Skip to content

Return Period Values

Estimates the value expected to be exceeded once every N years using peaks-over-threshold (POT) extreme value analysis.

rpv

Parameter Type Default Description
return_periods list[float] [1,5,10,20,50,100,1000,10000] Return periods in years.
percentile float 95 Percentile used to define the POT threshold.
distribution str "gumbel_r" Any scipy.stats continuous distribution name.
duration float 24 Minimum peak separation in hours.
group str null Time grouping (rarely used with RPV).

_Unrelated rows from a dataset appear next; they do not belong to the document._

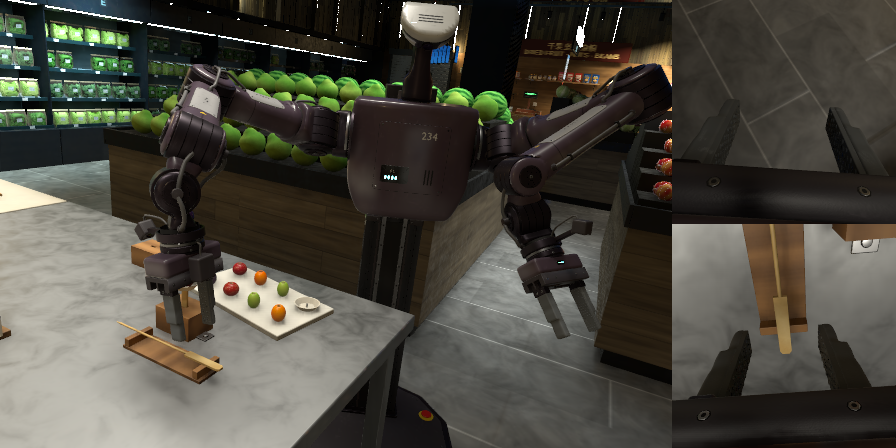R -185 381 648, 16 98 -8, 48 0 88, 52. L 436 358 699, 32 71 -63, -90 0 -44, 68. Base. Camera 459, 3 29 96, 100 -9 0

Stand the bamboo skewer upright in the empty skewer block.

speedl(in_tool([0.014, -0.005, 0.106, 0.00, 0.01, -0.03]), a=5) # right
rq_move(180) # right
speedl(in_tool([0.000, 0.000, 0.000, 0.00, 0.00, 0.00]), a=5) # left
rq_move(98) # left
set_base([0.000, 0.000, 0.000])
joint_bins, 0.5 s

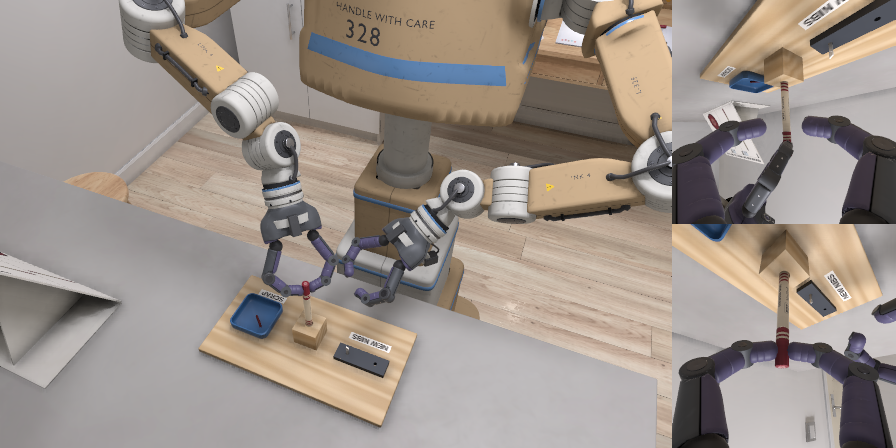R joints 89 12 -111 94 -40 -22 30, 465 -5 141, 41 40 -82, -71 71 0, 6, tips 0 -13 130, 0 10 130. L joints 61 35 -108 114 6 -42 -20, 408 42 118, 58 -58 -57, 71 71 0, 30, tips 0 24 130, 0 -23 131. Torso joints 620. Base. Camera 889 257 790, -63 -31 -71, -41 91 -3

The output has a period dimension with the return period values (in years).

- func: rpv
  dim: time
  data_vars: [hs]
  return_periods: [10, 25, 50, 100]
  percentile: 95
  distribution: gumbel_r
  duration: 24         # peaks must be at least 24 h apart
  chunks:
    time: -1           # RPV requires the full time axis in one chunk
    latitude: 30
    longitude: 30
  tiles:
    latitude: 10

Note

rpv requires the entire time axis to be in a single chunk. Use chunks: {time: -1} together with tiles for large grids.

Distributions

Any distribution available in scipy.stats can be used. Common choices:

distribution Use case
gumbel_r Wave heights, wind speeds (Gumbel max)
weibull_min Wind speed (Weibull)
genpareto Generalised Pareto for POT data
lognorm Log-normal

Method

  1. A threshold is defined at the given percentile of the data.
  2. Peaks above the threshold are extracted, requiring at least duration hours between peaks (to ensure independence).
  3. The chosen scipy.stats distribution is fitted to the peaks.
  4. Values at each return period are computed from the fitted distribution's inverse survival function.

API reference

gridstats.ops.rpv.rpv(data: xr.Dataset, *, dim: str = 'time', return_periods: list[float] = _DEFAULT_RETURN_PERIODS, percentile: float = 95, distribution: str = 'gumbel_r', duration: float = 24, group: str | None = None, **kwargs) -> xr.Dataset

Compute return period values using extreme value analysis.

Parameters:

Name Type Description Default
data Dataset

Input dataset.

required
dim str

Time dimension name.

'time'
return_periods list[float]

Return periods in years at which to estimate values.

_DEFAULT_RETURN_PERIODS
percentile float

Percentile threshold for peaks-over-threshold selection.

95
distribution str

scipy.stats continuous distribution name.

'gumbel_r'
duration float

Minimum time (hours) between detected peaks.

24
group str | None

Time component to group by before computing RPV (e.g. 'month'). Not commonly used for RPV.

None

Returns:

Type Description
Dataset

Dataset with a 'period' dimension containing the estimated values.

Raises:

Type Description
ValueError

If the distribution is not available in scipy.stats or if the timestep exceeds the specified duration.